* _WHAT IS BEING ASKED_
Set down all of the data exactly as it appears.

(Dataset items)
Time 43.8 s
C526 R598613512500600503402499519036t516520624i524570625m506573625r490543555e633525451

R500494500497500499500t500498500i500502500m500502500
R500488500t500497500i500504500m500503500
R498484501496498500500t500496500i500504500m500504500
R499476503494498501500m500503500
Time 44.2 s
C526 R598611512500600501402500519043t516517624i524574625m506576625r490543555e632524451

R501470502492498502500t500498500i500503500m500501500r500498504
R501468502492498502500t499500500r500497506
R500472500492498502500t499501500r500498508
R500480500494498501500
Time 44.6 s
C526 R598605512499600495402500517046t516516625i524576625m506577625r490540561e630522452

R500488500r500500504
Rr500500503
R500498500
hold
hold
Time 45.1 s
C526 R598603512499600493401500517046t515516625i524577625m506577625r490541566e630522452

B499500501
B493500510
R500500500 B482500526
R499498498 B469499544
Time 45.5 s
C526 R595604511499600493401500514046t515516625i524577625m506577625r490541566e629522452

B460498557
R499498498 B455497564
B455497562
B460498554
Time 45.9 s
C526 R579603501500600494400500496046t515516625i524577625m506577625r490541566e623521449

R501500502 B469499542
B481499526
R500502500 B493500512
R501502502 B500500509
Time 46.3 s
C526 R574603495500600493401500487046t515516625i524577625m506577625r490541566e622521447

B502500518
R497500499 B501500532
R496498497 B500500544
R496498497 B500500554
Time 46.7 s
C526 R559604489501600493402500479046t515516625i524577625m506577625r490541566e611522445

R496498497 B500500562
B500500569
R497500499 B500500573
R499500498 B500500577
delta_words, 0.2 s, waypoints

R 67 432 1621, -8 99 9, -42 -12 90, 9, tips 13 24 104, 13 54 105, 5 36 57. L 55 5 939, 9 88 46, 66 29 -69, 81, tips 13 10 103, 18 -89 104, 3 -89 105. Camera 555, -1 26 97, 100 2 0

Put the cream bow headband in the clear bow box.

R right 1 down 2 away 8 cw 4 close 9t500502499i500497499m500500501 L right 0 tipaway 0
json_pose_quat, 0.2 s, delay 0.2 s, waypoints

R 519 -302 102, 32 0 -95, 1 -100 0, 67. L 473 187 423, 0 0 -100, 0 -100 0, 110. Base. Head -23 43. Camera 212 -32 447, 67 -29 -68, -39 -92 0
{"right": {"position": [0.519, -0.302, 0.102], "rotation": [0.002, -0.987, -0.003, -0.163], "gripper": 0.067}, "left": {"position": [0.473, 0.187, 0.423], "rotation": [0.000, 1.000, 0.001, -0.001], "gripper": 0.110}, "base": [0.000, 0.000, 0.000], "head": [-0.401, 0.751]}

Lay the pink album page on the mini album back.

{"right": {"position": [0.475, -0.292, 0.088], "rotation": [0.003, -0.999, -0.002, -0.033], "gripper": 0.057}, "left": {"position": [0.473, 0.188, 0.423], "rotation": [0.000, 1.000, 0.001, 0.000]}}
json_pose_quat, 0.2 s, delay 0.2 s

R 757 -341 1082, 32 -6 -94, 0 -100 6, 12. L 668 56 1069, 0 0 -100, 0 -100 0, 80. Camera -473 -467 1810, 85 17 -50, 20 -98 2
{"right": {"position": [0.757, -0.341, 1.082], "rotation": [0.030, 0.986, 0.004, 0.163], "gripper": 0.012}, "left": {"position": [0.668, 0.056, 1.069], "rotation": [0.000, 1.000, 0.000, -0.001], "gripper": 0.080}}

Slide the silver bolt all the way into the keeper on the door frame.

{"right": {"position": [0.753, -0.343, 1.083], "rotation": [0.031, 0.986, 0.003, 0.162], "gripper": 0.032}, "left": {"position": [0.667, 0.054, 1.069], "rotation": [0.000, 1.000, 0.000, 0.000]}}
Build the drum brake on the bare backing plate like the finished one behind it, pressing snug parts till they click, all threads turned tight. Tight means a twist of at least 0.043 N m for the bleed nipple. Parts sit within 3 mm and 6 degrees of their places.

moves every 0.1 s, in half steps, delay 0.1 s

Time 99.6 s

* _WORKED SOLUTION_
Time 43.8 s
C526 R598613512500600503402499519036t516520624i524570625m506573625r490543555e633525451

R500494500497500499500t500498500i500502500m500502500
R500488500t500497500i500504500m500503500
R498484501496498500500t500496500i500504500m500504500
R499476503494498501500m500503500
Time 44.2 s
C526 R598611512500600501402500519043t516517624i524574625m506576625r490543555e632524451

R501470502492498502500t500498500i500503500m500501500r500498504
R501468502492498502500t499500500r500497506
R500472500492498502500t499501500r500498508
R500480500494498501500
Time 44.6 s
C526 R598605512499600495402500517046t516516625i524576625m506577625r490540561e630522452

R500488500r500500504
Rr500500503
R500498500
hold
hold
Time 45.1 s
C526 R598603512499600493401500517046t515516625i524577625m506577625r490541566e630522452

B499500501
B493500510
R500500500 B482500526
R499498498 B469499544
Time 45.5 s
C526 R595604511499600493401500514046t515516625i524577625m506577625r490541566e629522452

B460498557
R499498498 B455497564
B455497562
B460498554
Time 45.9 s
C526 R579603501500600494400500496046t515516625i524577625m506577625r490541566e623521449

R501500502 B469499542
B481499526
R500502500 B493500512
R501502502 B500500509
Time 46.3 s
C526 R574603495500600493401500487046t515516625i524577625m506577625r490541566e622521447

B502500518
R497500499 B501500532
R496498497 B500500544
R496498497 B500500554
Time 46.7 s
C526 R559604489501600493402500479046t515516625i524577625m506577625r490541566e611522445

R496498497 B500500562
B500500569
R497500499 B500500573
R499500498 B500500577
delta_words, 0.2 s, waypoints

R 67 432 1621, -8 99 9, -42 -12 90, 9, tips 13 24 104, 13 54 105, 5 36 57. L 55 5 939, 9 88 46, 66 29 -69, 81, tips 13 10 103, 18 -89 104, 3 -89 105. Camera 555, -1 26 97, 100 2 0

Put the cream bow headband in the clear bow box.

R right 1 down 2 away 8 cw 4 close 9t500502499i500497499m500500501 L right 0 tipaway 0
json_pose_quat, 0.2 s, delay 0.2 s, waypoints

R 519 -302 102, 32 0 -95, 1 -100 0, 67. L 473 187 423, 0 0 -100, 0 -100 0, 110. Base. Head -23 43. Camera 212 -32 447, 67 -29 -68, -39 -92 0
{"right": {"position": [0.519, -0.302, 0.102], "rotation": [0.002, -0.987, -0.003, -0.163], "gripper": 0.067}, "left": {"position": [0.473, 0.187, 0.423], "rotation": [0.000, 1.000, 0.001, -0.001], "gripper": 0.110}, "base": [0.000, 0.000, 0.000], "head": [-0.401, 0.751]}

Lay the pink album page on the mini album back.

{"right": {"position": [0.475, -0.292, 0.088], "rotation": [0.003, -0.999, -0.002, -0.033], "gripper": 0.057}, "left": {"position": [0.473, 0.188, 0.423], "rotation": [0.000, 1.000, 0.001, 0.000]}}
json_pose_quat, 0.2 s, delay 0.2 s

R 757 -341 1082, 32 -6 -94, 0 -100 6, 12. L 668 56 1069, 0 0 -100, 0 -100 0, 80. Camera -473 -467 1810, 85 17 -50, 20 -98 2
{"right": {"position": [0.757, -0.341, 1.082], "rotation": [0.030, 0.986, 0.004, 0.163], "gripper": 0.012}, "left": {"position": [0.668, 0.056, 1.069], "rotation": [0.000, 1.000, 0.000, -0.001], "gripper": 0.080}}

Slide the silver bolt all the way into the keeper on the door frame.

{"right": {"position": [0.753, -0.343, 1.083], "rotation": [0.031, 0.986, 0.003, 0.162], "gripper": 0.032}, "left": {"position": [0.667, 0.054, 1.069], "rotation": [0.000, 1.000, 0.000, 0.000]}}
Build the drum brake on the bare backing plate like the finished one behind it, pressing snug parts till they click, all threads turned tight. Tight means a twist of at least 0.043 N m for the bleed nipple. Parts sit within 3 mm and 6 degrees of their places.

moves every 0.1 s, in half steps, delay 0.1 s

Time 99.6 s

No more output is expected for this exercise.